Glorious old Flemish tapestries hung above the sofa, forming the background for book-cases filled with the classics of all literatures, and for various objets d'art, which a discerning taste had collected. Mrs. Benas's glance rested with particular tenderness upon a few antique pieces of silver, which seemed a curious anachronism in a room furnished in its up-to-date style. They were heirlooms from her parents' home in Rogasen, where her father, Samuel Friedheim – Reb Salme Friedheim as he was called – had been held in high regard. There was the Kiddush cup, the Besomim box, the Menorah, and the large silver Seder platter, used by her father; and there were the silver candelabra, the lights of which her mother had "blessed". Her father had been a thrifty dealer in wools, not too greatly blessed with worldly goods; a great Talmudic scholar he had been, however, worthy to marry the great-granddaughter of the celebrated Rabbi Akiba Friedländer, under whom he had studied.
Mrs. Benas's demeanor unconsciously reflected the dignity of such ancestry. She took it as a matter of course that her lot in life should have been cast in the high financial circles, the sphere which gives importance and position to the modern Jew. The son-in-law of Reb Salme Friedheim could not be other than a Geheimrat, unless, continuing the traditions, he had been a student of the Talmud. But, after all, nowadays a Geheimrat is to be preferred to a Jewish scholar or to a modern rabbi; and with pride becoming to her and no offense to her husband she gloried in the aristocracy of her family, without overlooking the advantages her husband's wealth had brought.

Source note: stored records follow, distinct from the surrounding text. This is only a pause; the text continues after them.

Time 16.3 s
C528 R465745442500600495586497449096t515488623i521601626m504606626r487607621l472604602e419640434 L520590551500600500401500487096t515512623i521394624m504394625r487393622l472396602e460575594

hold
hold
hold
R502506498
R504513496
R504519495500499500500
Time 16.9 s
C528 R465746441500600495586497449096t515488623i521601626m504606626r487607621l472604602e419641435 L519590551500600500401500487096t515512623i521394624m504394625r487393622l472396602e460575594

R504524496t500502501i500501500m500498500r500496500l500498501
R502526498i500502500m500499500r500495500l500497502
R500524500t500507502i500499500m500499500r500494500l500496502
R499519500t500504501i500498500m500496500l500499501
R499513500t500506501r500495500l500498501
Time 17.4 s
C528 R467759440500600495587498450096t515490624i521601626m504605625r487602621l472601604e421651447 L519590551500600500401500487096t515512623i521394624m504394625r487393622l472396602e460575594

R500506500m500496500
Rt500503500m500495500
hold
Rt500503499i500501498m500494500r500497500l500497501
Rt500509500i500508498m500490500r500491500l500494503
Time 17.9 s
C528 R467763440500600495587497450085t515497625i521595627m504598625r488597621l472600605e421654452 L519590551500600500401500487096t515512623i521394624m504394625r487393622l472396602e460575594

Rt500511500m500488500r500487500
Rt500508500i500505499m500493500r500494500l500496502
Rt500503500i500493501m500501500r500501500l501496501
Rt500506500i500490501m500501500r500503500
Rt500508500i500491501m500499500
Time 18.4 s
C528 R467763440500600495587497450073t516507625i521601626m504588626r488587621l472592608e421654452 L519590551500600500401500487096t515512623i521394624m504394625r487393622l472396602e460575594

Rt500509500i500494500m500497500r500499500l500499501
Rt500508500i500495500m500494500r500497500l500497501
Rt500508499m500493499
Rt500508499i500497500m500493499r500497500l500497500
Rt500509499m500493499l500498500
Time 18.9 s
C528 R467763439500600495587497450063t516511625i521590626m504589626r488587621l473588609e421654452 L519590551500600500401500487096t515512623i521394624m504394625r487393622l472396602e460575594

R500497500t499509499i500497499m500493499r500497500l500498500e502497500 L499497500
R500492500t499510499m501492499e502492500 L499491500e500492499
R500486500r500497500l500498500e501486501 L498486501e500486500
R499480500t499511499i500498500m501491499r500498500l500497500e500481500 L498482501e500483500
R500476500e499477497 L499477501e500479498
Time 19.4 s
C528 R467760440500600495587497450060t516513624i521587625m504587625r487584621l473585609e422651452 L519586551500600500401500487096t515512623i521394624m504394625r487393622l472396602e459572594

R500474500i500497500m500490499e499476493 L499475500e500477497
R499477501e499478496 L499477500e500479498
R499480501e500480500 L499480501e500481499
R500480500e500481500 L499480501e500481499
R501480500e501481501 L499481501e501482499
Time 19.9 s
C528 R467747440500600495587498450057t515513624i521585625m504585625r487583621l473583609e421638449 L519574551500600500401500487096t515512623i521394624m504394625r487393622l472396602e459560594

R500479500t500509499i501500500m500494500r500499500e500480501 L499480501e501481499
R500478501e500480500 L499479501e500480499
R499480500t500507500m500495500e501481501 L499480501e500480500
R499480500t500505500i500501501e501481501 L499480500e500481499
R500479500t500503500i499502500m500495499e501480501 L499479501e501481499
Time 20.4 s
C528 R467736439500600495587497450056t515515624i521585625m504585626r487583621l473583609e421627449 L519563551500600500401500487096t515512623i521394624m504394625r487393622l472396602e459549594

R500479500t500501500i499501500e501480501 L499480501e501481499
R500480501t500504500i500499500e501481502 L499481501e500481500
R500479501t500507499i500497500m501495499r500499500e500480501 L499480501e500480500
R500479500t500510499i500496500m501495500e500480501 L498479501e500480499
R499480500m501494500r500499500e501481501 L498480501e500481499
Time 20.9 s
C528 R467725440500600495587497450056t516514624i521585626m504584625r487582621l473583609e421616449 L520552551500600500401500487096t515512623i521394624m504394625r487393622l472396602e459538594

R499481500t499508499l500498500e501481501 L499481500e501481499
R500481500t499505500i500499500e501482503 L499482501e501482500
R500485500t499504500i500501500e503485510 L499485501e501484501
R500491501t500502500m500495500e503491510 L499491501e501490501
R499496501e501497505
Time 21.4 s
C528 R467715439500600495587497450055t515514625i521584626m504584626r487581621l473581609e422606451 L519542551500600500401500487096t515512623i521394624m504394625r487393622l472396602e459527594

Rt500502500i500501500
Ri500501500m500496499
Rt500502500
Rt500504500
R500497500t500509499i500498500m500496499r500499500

The home of her husband had also been in the province of Posen; and it was the respect in which her father had been held throughout the province that had attracted his father, Isidor Benas of Lissa, to the match. Although the dowry was smaller than Benas senior thought he was entitled to demand for his son, the rank of her family weighed so heavily in the balance that Joshua was allowed to court Fanny and win her as his life companion.
His father died shortly after the marriage. Joshua moved the banking and grain business, in which he had been a partner, to Berlin. Here the business prospered to such an extent that the firm of Joshua Benas was soon reckoned among the most influential of the rapidly developing capital. Indeed, it headed all financial and industrial undertakings. Joshua Benas, prominent in the establishment of a large bank, member of the boards of the principal industrial corporations, was appointed Kommerzienrat at the end of the "seventies", and a few years later, in recognition of special services to the Government in the supply of arms, he was made Geheimrat. At the time there were rumors of a high order, which were never made true; and Mrs. Benas gave up the hope she had probably cherished in secret, for the growth of anti-Semitism set a short limit to the honors conferred on Jews, and rendered the dignity of a Geheimer Kommerzienrat the highest to which they dared aspire.